Sorry for the lack of description on the header.

Is there a web hosting company provides this type of option…if our website sits on their West Coast Data Center and if that Data Center goes down, it then automatically switch over to their East Coast Data Center. Is that possible? If not, are their any web hosting companies provides commercial grade reliability?

6 Spice ups

For this function you should look into cloud hosting.

ie: AWS, Azure, Compute

AWS Load balancing: Amazon Route 53 Adds ELB Integration for DNS Failover | AWS News Blog

You should also consider looking at DNS failover here:

As implied by zuphzuph, this would generally be a custom setup. You could do it yourself, but it will take some experience. I’d recommend talking with LiquidWeb. Their engineers are very knowledgeable and I’m sure could develop a setup that meets your criteria (for a price of course).

This function only exists if you build it into the application layer. Don’t expect a cloud host to provide this for you automatically.

Hi Gary D Williams Please elaborate when you said “build it onto the application layer”

That functionality will not be free, failover can be pricey.
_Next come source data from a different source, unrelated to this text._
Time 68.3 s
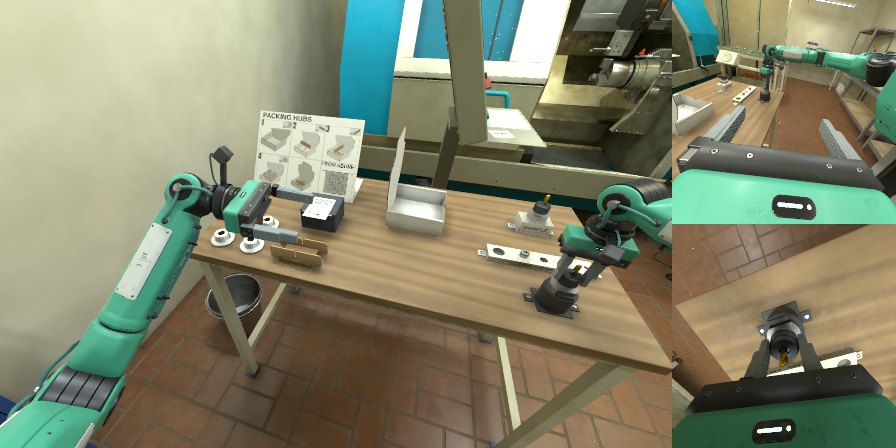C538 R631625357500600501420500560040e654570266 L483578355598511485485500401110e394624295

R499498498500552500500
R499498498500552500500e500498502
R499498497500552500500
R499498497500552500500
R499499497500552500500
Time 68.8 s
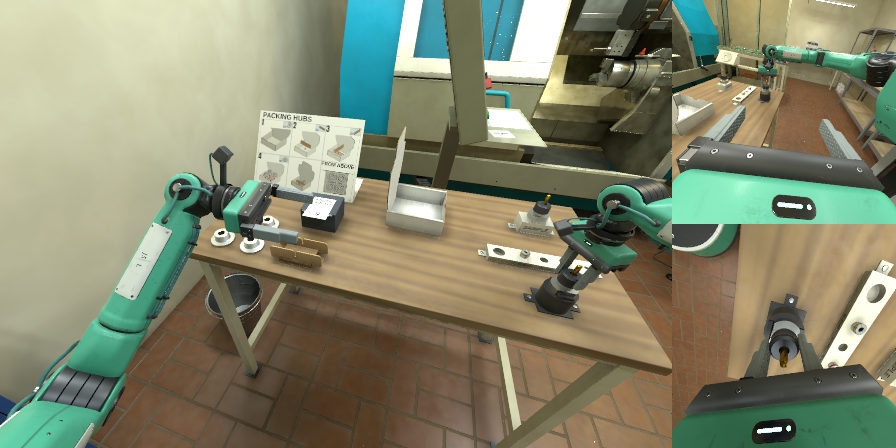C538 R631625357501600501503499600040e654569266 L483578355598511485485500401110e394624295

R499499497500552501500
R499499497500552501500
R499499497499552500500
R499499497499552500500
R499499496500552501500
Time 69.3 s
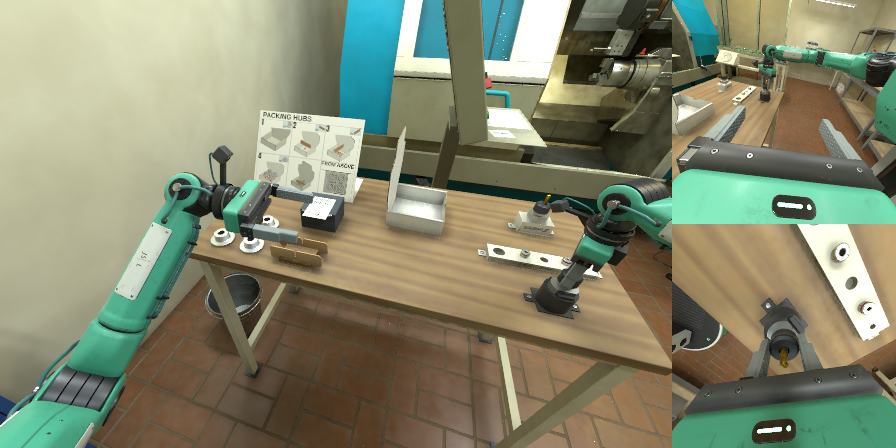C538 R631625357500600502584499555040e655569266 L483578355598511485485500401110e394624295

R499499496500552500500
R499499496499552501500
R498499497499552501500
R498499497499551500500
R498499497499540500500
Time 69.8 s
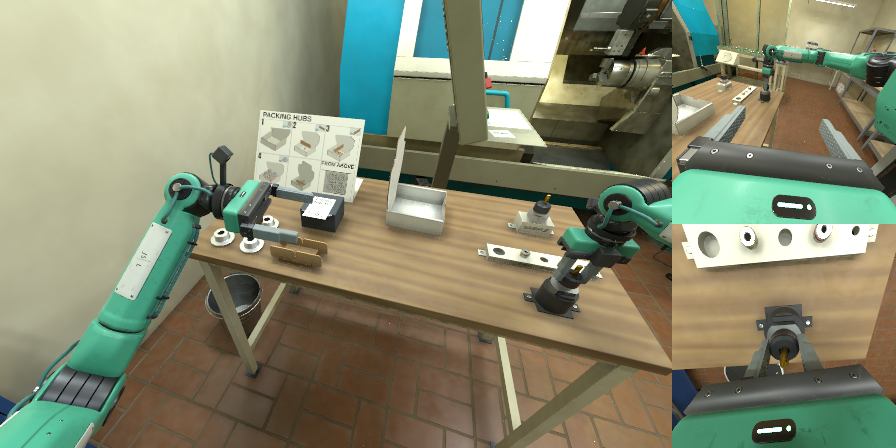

There are plenty of hosts that provide “commercial grade reliability”, the question of course, what are you willing to pay?

The big 3 clouds all have that as part of their service you can buy, many of the smaller host’s clouds will have redundancy built in to their respective clouds, but not the failover to another region in the country.

Putting a server out at AWS doesn’t guarantee uptime. You need to build this in to application deployment by using AWS load balancers or something at the application level to ensure that that data is consistent between nodes.

1 Spice up

There have been some disastrous outages by cloud hosts. Not sure that is any insurance.

Siteground have multiple data centers and pretty good reliability. Maybe worth asking them if they have failover capability.

AWS and Azure offers free or frugal website hosting. Both has services for load balancing your websites with additional configuration services and cost.

Such setup is possible using onapp.

As said several times before, AWS does. I think most larger webhosts do too if you pay more for the service. I tried to move all my hosted websites to AWS years ago and wasn’t too keen on the results. I’m fairly sure you could get a similar setup rather easily with GreenGeeks . I’m sure BlueHost and Dreamhost offer similar packages as well.